La nutrition devient un pilier essentiel du traitement du cancer en Allemagne, avec l’introduction de nouvelles directives nationales qui rendent obligatoire le dépistage de la malnutrition et mettent en garde contre les régimes non prouvés. Cette approche novatrice vise à améliorer la qualité des soins et les chances de guérison des patients.
Publiées conjointement par la Société allemande de médecine nutritionnelle (DGEM) et la Société allemande du cancer (DKG), ces nouvelles directives S3 établissent la nutrition clinique comme une composante intégrale de la prise en charge oncologique. Un dépistage systématique de la malnutrition sera désormais exigé pour tous les patients atteints de cancer, car un mauvais état nutritionnel peut compromettre l’efficacité des traitements et augmenter les complications.
Les patients identifiés comme étant à risque bénéficieront immédiatement de conseils nutritionnels personnalisés. Cette initiative marque un passage d’une approche réactive à une approche préventive, soulignent les experts.
Les directives rejettent fermement les « régimes anticancéreux » populaires mais non validés scientifiquement, tels que le régime cétogène ou la cure Breuss. « Ces régimes stricts peuvent aggraver la malnutrition sans apporter de bénéfices prouvés », avertit le groupe d’experts. Aucune preuve suffisante n’a été trouvée pour recommander un régime végétalien ou végétarien spécifique dans le cadre du traitement du cancer, privilégiant plutôt une planification nutritionnelle individualisée supervisée par des professionnels.

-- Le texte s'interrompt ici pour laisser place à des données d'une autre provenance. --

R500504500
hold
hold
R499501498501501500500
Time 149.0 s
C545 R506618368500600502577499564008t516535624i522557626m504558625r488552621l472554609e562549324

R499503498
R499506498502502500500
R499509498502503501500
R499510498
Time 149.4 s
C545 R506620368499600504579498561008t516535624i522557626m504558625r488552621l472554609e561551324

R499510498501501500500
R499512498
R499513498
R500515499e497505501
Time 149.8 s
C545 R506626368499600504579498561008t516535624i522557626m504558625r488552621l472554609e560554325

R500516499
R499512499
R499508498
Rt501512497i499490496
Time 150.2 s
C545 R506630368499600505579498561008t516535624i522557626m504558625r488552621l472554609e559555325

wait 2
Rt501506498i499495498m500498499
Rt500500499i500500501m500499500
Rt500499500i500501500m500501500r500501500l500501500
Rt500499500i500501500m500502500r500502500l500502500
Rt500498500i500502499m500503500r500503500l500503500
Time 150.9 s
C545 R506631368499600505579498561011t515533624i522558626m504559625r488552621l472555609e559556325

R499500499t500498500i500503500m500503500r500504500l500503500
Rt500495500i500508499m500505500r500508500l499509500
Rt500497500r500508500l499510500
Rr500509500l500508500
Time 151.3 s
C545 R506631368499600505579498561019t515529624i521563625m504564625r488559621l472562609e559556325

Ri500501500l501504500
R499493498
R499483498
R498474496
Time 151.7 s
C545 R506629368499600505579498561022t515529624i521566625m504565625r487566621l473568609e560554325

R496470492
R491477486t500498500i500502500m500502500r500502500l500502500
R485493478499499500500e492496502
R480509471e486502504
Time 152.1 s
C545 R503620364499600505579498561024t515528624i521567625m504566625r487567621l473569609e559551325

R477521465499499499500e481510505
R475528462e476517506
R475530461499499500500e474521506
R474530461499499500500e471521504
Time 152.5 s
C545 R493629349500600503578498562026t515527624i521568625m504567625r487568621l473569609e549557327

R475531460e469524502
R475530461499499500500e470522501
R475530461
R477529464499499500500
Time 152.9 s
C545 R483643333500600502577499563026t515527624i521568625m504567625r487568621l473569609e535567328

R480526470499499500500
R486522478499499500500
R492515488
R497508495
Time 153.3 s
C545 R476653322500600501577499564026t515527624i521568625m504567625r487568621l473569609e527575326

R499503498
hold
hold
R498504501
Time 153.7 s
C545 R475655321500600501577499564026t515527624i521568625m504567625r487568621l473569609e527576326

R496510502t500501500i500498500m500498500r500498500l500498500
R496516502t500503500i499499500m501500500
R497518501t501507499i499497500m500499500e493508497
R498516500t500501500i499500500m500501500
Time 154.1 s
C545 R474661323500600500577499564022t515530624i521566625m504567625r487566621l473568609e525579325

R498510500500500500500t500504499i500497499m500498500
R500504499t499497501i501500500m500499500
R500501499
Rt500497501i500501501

L’importance d’une bonne nutrition est particulièrement cruciale avant les interventions chirurgicales. Les patients présentant une perte de poids significative devraient bénéficier d’une thérapie nutritionnelle ciblée, et la date de l’opération pourrait même être reportée si nécessaire. Un patient bien nourri a, en effet, de meilleures chances de guérison.
Ce changement de paradigme reconnaît la nutrition comme le quatrième pilier du traitement du cancer, aux côtés de la chirurgie, de la radiothérapie et de la chimiothérapie. Des études, comme l’étude suisse EFFORT, démontrent qu’une thérapie nutritionnelle structurée peut réduire la mortalité et les complications chez les patients souffrant de malnutrition. L’objectif de ces nouvelles normes est d’améliorer la qualité des soins à tous les niveaux en Allemagne.